026 p
n
"Ja, het kan"
Balanceren tussen verschillende belangen
Het derde team richtte zich op de vraag of actieve openbaarheid
'by design' ingeregeld kan worden in de systemen van de
overheid, zoals in de nota Open Overheid wordt voorgesteld.
Tineke Rouschop nam daarvoor de handhavingsbeschikkingen
van het waterschap Brabantse Delta en van DCMR Milieudienst
Rijnmond als casus. Mariken Lamers introduceerde in het
onderzoeksteam de begrippen harde aanpak en zachte aanpak,
als het gaat om het ontwerpen en inrichten van informatie
systemen. De harde aanpak richt zich op ICT-systemen,
procedures, werkwijze, de zachte aanpak op de mensen in het
systeem. Het onderzoeksteam splitste zich langs deze lijn:
Mariken Lamers deed onderzoek naar deze 'soft approaches',
terwijl Jeroen van Oss, Ronald Rommelse en Jan-Willem de Reus
de aandacht legden op de standaarden voor metadata,
functionele specificaties en processen.
Eind januari zeiden de onderzoekers van het atelier tegen elkaar
"ja, het kan". Actieve openbaarheid en toegankelijkheid van
Wabo-dossiers valt te realiseren.

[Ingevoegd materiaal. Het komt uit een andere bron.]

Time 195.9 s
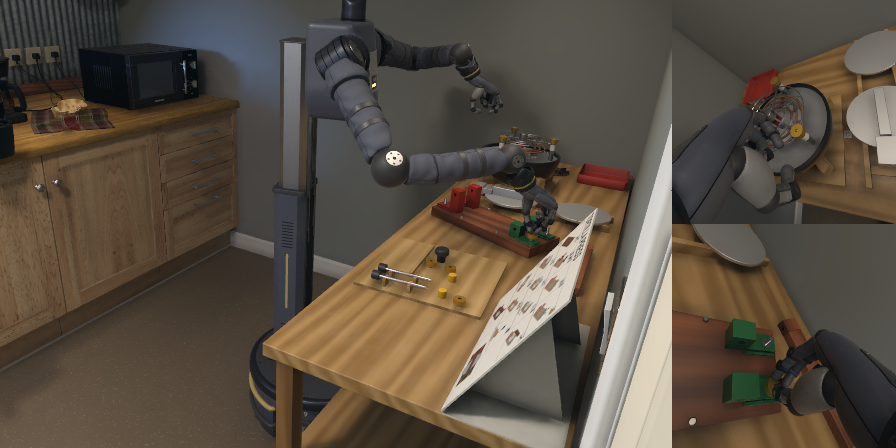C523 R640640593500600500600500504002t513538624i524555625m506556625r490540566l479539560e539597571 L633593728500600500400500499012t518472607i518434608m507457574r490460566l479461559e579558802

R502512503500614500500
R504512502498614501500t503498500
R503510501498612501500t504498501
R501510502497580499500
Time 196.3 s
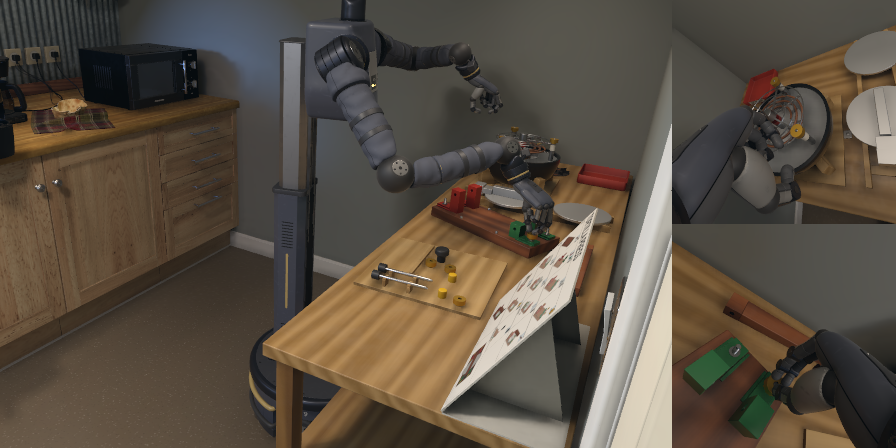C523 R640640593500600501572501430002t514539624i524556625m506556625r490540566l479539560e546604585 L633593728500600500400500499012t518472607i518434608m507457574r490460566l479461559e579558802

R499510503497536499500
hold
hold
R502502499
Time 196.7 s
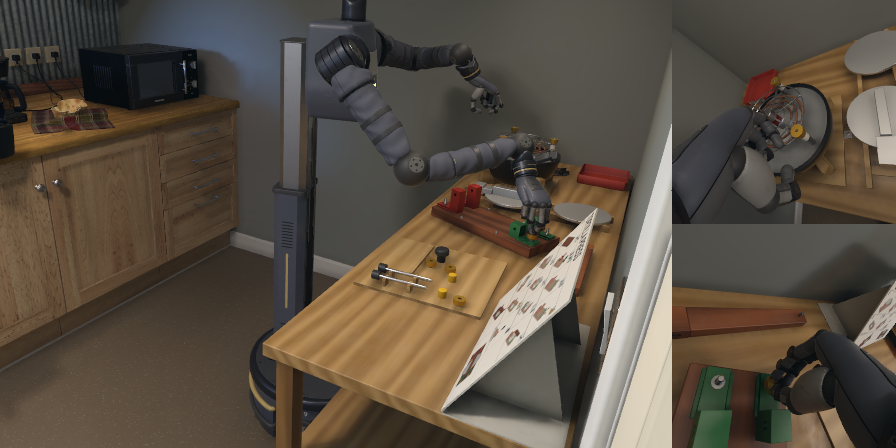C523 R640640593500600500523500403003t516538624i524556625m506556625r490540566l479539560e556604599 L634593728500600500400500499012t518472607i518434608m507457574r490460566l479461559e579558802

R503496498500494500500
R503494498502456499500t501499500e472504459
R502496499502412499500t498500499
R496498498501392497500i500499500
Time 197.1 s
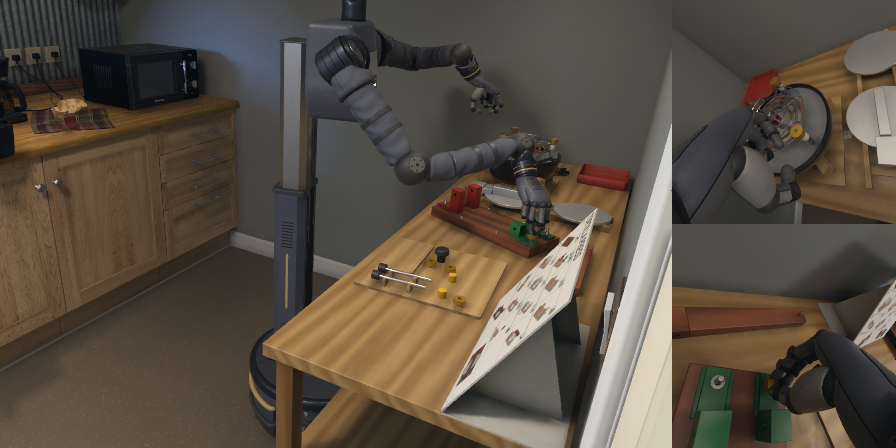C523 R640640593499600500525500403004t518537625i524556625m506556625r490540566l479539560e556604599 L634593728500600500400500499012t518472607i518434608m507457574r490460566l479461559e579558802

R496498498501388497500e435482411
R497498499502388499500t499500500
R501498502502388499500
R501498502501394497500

Een conclusie die, naar de
mening van de onderzoekers, niet beperkt hoeft te worden tot
de Wabo-dossiers, maar geldt voor alle informatie (documenten,
dossiers, data) die een overheidsorganisatie beheert.
Bij actieve openbaarheid maken overheidsorganisaties
uit eigen beweging informatie openbaar. En dat betekent, zo
stellen de onderzoekers, dat overheidsorganisaties bij actieve
openbaarheid de belemmeringen wegnemen tussen de
informatie en de burger. Actieve openbaarheid van overheids
informatie valt in onze huidige, digitale wereld waarschijnlijk
beter te realiseren dan 'vroeger' in de volledig papieren wereld.

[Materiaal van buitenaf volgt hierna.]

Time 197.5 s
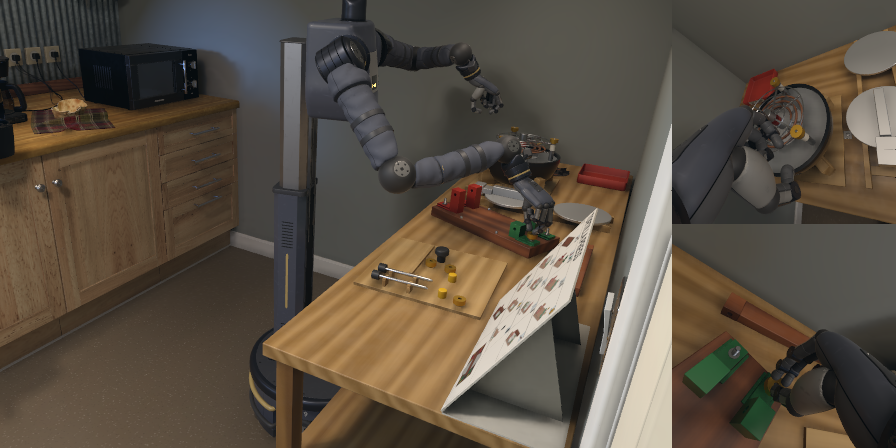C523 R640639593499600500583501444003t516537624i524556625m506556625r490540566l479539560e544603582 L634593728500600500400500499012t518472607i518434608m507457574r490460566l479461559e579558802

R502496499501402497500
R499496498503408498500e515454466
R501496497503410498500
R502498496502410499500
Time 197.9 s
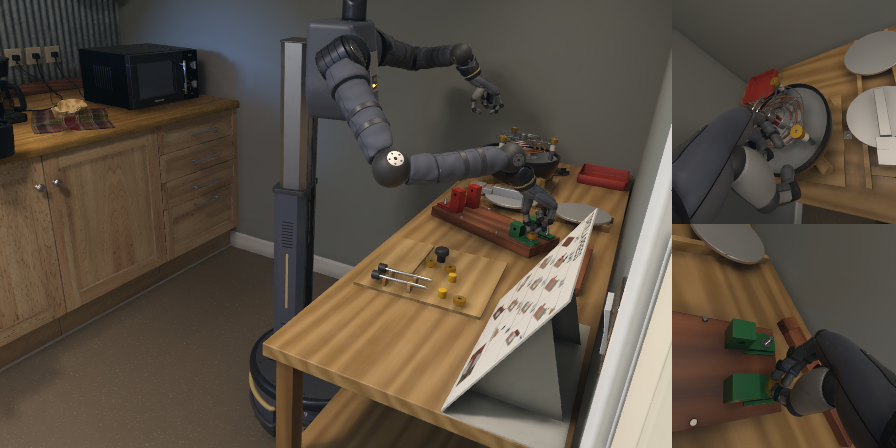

De 'online wereld' is na 17:00 uur en in het weekend immers ook
gewoon 'open'. De generieke digitale infrastructuur, die onder
leiding van Digicommissaris Bas Eenhoorn wordt ontwikkeld,
vormt een belangrijk basis onder de Open Overheid en de 24/7
online beschikbaarheid van overheidsinformatie.

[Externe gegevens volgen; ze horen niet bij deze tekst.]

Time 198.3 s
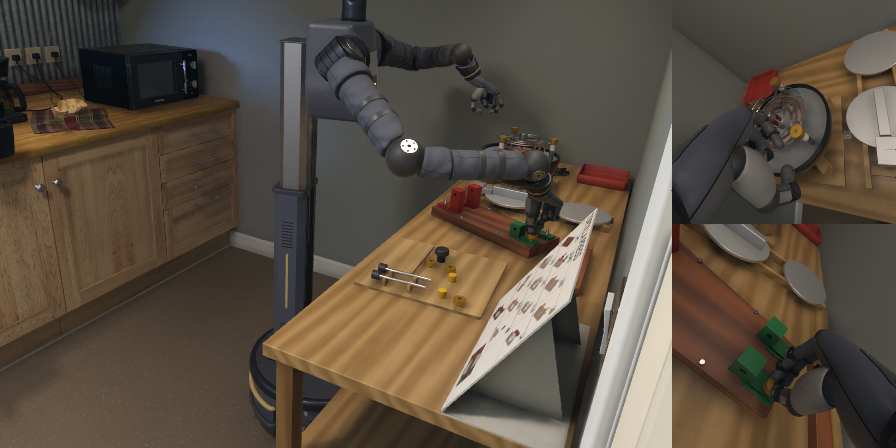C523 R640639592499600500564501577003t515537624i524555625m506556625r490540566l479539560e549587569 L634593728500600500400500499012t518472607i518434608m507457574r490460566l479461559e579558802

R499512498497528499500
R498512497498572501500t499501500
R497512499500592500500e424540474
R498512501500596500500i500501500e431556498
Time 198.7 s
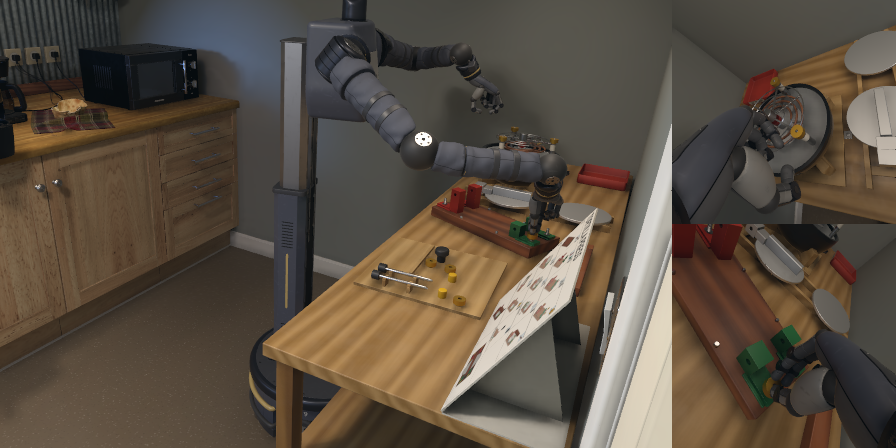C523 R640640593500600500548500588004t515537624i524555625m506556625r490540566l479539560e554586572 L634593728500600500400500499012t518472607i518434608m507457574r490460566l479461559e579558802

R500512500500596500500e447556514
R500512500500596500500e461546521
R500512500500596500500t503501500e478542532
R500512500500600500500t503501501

Het enthousiaste antwoord "Ja, het kan" wil niet zeggen dat
actieve openbaarheid eenvoudig te realiseren is. Er zijn 'wetten
en praktische bezwaren', zoals de onderzoekers dat zelf ook
zeggen. Toch lijken die niet onoverkomelijk, het is vooral zoeken
naar een goede balans tussen verschillende belangen. Dat is
de tweede conclusie van het atelier: overheidsorganisaties
moeten balanceren tussen verschillende belangen, als zij
overheidsinformatie actief openbaar willen maken. We hebben
drie belangentegenstellingen onderscheiden, het is
balanceren tussen:
1. Openbaarheid en privacy
2. Openbaarheid en de rechten van de maker op
de documenten
3. Openbaarheid en vertrouwelijkheid.
Allereerst is er het recht van de burger op informatie van de
overheid versus het recht van de burger op bescherming van zijn
persoonlijke levenssfeer. Burgers moeten kunnen beschikken
over overheidsinformatie om voor hun belangen op te kunnen
komen, om de overheid te controleren, of om initiatieven te
starten. Tegelijkertijd hechten burgers aan hun privacy.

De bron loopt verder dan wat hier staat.